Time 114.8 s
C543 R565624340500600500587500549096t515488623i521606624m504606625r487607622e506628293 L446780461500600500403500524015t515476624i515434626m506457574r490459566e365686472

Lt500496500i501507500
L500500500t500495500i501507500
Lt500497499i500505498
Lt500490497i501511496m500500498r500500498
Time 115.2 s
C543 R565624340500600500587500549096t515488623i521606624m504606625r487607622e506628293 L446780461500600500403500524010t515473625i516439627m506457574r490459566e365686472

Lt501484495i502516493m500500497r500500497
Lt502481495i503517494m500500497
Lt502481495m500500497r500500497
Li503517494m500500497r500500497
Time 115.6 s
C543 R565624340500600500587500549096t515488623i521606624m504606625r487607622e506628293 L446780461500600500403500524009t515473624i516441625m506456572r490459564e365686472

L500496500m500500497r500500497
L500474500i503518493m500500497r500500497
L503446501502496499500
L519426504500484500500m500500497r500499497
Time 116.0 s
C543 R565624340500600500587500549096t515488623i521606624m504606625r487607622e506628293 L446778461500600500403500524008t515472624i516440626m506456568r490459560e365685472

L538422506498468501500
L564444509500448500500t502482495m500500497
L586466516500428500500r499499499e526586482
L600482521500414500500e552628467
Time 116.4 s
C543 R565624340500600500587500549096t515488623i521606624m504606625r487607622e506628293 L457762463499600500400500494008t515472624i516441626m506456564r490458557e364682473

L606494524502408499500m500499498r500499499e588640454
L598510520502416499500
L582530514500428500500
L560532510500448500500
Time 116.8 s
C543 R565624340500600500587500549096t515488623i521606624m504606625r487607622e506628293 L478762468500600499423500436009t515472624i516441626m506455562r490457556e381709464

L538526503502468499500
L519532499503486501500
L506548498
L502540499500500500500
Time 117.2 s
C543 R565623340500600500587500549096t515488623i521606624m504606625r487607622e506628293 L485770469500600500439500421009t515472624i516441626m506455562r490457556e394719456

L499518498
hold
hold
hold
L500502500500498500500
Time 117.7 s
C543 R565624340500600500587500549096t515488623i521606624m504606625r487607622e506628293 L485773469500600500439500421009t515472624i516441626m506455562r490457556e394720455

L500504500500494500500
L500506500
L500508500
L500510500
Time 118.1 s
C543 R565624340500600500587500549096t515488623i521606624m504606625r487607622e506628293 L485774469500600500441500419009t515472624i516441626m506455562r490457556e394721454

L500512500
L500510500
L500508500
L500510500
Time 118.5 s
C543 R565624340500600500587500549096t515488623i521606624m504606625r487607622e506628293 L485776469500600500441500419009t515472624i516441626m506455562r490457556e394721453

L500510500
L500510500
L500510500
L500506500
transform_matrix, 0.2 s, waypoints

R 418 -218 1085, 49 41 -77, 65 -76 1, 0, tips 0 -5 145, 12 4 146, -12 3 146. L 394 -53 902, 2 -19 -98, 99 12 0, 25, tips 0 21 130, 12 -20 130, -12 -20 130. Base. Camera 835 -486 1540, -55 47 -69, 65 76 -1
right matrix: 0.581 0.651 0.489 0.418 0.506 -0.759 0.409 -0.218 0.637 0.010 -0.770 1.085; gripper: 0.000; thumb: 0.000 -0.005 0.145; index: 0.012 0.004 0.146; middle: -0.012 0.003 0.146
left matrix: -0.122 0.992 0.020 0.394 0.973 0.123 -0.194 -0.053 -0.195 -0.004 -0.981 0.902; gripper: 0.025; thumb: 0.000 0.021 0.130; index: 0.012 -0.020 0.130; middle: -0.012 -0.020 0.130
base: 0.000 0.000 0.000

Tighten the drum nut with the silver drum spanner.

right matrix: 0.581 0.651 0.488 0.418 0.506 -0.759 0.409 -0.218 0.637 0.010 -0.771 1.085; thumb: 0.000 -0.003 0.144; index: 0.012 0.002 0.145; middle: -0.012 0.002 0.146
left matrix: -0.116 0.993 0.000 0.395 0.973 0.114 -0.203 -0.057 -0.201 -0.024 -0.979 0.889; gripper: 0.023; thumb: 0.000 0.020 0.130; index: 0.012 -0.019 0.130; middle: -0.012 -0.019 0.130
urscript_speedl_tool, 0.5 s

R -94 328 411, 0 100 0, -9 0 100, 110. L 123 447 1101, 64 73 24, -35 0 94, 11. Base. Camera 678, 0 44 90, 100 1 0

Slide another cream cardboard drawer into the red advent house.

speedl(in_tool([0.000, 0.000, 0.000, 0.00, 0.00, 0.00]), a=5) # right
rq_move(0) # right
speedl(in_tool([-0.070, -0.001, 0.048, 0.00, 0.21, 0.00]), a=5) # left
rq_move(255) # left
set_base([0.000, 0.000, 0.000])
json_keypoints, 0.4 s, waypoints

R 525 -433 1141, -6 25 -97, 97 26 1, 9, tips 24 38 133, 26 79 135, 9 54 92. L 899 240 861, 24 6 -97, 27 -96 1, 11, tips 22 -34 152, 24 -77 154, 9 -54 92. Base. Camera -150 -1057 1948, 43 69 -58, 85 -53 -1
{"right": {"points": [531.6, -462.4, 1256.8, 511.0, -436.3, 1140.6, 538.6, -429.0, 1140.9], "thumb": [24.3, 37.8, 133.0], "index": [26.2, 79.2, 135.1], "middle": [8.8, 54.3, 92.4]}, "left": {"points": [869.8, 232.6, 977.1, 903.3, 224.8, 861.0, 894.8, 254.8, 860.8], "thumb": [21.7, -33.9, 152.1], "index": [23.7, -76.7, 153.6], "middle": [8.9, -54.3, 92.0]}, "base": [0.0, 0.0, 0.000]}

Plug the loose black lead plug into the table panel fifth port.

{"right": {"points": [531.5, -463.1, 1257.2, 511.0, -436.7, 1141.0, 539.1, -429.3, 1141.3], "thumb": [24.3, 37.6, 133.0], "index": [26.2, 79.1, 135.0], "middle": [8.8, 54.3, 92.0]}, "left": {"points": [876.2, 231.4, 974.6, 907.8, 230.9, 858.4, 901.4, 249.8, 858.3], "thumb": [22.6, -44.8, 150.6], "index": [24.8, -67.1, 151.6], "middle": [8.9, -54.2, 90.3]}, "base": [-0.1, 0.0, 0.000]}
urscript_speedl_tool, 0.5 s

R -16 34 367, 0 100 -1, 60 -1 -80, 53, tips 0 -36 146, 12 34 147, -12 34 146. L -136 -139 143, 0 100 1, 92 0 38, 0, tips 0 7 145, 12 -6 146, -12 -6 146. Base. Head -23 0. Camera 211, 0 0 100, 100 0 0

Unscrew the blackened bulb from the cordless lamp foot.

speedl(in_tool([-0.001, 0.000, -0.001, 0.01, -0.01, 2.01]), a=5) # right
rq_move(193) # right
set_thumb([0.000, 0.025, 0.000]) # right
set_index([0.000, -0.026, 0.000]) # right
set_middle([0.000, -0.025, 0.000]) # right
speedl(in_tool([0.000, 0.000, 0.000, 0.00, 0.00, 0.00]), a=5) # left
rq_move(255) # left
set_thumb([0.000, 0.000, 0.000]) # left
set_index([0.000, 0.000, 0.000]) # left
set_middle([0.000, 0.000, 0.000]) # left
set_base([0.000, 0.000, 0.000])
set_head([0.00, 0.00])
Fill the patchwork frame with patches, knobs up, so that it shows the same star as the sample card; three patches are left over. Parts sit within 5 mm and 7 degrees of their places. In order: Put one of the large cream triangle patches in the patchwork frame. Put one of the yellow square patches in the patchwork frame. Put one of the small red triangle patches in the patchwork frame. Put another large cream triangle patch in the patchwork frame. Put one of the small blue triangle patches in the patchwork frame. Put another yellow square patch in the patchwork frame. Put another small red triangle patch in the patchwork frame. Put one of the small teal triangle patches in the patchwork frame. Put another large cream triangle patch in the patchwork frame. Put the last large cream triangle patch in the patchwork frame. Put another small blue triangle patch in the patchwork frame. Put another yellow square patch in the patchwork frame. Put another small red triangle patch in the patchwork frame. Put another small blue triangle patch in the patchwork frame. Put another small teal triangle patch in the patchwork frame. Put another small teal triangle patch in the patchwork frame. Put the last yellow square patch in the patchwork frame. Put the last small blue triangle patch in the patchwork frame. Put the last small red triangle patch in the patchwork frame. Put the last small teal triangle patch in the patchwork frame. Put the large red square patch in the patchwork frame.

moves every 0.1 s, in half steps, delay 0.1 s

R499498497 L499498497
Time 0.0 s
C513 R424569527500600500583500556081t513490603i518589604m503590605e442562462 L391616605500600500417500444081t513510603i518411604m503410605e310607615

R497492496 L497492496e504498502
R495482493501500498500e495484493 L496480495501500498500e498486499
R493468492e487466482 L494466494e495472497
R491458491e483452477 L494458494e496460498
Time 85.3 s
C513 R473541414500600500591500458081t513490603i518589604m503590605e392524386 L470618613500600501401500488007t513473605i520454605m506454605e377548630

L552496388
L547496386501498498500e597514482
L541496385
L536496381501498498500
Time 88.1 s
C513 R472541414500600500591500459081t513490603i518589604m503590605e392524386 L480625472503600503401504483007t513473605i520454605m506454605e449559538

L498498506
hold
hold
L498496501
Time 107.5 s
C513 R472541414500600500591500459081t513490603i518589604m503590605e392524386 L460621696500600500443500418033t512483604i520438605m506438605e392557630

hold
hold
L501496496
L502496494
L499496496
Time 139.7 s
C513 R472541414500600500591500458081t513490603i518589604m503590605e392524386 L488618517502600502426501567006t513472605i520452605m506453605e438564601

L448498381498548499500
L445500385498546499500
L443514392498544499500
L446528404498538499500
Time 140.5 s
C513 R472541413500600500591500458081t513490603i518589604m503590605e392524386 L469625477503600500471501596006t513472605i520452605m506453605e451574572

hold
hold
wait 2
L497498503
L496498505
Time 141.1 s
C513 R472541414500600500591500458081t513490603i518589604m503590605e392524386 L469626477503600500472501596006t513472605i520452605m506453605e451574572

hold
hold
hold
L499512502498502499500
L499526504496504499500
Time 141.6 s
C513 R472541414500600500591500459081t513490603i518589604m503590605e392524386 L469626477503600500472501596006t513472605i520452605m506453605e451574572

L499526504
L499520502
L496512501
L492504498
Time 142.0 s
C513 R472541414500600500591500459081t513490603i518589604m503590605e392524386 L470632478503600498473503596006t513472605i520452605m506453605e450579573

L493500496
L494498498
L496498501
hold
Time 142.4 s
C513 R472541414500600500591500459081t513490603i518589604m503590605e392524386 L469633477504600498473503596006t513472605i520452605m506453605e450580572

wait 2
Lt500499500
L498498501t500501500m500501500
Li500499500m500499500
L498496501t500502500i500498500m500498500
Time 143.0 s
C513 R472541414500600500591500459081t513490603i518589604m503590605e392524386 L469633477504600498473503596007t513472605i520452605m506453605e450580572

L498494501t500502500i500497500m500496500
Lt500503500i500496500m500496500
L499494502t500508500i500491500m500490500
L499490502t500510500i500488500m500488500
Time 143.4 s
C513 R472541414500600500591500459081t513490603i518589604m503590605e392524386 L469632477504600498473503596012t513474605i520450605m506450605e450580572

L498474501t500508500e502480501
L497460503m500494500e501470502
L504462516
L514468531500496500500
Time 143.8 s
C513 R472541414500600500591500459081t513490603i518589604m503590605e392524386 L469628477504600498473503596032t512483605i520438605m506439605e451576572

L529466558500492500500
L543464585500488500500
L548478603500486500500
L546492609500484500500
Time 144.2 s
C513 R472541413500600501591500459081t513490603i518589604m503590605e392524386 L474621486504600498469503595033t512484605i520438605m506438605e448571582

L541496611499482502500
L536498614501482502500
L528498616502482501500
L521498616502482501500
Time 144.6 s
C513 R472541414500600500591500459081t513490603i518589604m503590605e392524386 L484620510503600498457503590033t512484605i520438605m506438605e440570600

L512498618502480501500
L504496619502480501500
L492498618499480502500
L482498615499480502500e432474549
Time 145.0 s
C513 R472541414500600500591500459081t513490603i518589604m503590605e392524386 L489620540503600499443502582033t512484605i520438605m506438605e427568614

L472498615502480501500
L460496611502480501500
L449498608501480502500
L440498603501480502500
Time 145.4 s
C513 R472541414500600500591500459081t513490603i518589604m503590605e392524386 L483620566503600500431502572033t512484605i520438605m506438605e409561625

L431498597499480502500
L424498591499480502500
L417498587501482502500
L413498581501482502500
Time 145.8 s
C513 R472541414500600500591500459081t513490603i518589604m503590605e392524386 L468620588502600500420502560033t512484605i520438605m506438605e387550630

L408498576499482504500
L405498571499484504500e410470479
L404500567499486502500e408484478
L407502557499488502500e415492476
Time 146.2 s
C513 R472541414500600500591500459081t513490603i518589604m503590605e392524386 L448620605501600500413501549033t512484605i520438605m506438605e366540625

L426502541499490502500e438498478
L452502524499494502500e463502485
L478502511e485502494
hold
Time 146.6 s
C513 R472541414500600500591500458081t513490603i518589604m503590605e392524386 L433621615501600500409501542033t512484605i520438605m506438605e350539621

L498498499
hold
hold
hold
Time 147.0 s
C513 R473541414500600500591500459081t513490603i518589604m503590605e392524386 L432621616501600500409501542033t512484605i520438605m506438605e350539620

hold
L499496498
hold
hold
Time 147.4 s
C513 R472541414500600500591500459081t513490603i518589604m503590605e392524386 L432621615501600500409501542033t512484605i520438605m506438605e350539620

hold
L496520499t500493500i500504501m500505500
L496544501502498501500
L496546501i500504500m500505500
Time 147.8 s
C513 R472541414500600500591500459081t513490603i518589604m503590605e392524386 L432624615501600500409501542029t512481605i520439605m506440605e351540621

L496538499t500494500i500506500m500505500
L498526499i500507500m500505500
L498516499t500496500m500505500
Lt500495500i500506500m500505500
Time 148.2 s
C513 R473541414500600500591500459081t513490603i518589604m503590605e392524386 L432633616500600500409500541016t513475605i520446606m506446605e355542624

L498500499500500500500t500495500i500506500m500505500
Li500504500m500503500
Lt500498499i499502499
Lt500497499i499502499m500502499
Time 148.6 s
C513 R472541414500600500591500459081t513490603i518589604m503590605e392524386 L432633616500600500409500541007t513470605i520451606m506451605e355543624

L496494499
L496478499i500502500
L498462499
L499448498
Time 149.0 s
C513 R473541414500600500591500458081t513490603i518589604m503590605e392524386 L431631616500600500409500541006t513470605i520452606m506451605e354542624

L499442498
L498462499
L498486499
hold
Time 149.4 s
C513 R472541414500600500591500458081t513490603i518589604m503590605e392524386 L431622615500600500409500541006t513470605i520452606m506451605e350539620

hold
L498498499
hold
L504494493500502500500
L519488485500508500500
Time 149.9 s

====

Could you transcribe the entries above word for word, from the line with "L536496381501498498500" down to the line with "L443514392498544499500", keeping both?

L536496381501498498500
Time 88.1 s
C513 R472541414500600500591500459081t513490603i518589604m503590605e392524386 L480625472503600503401504483007t513473605i520454605m506454605e449559538

L498498506
hold
hold
L498496501
Time 107.5 s
C513 R472541414500600500591500459081t513490603i518589604m503590605e392524386 L460621696500600500443500418033t512483604i520438605m506438605e392557630

hold
hold
L501496496
L502496494
L499496496
Time 139.7 s
C513 R472541414500600500591500458081t513490603i518589604m503590605e392524386 L488618517502600502426501567006t513472605i520452605m506453605e438564601

L448498381498548499500
L445500385498546499500
L443514392498544499500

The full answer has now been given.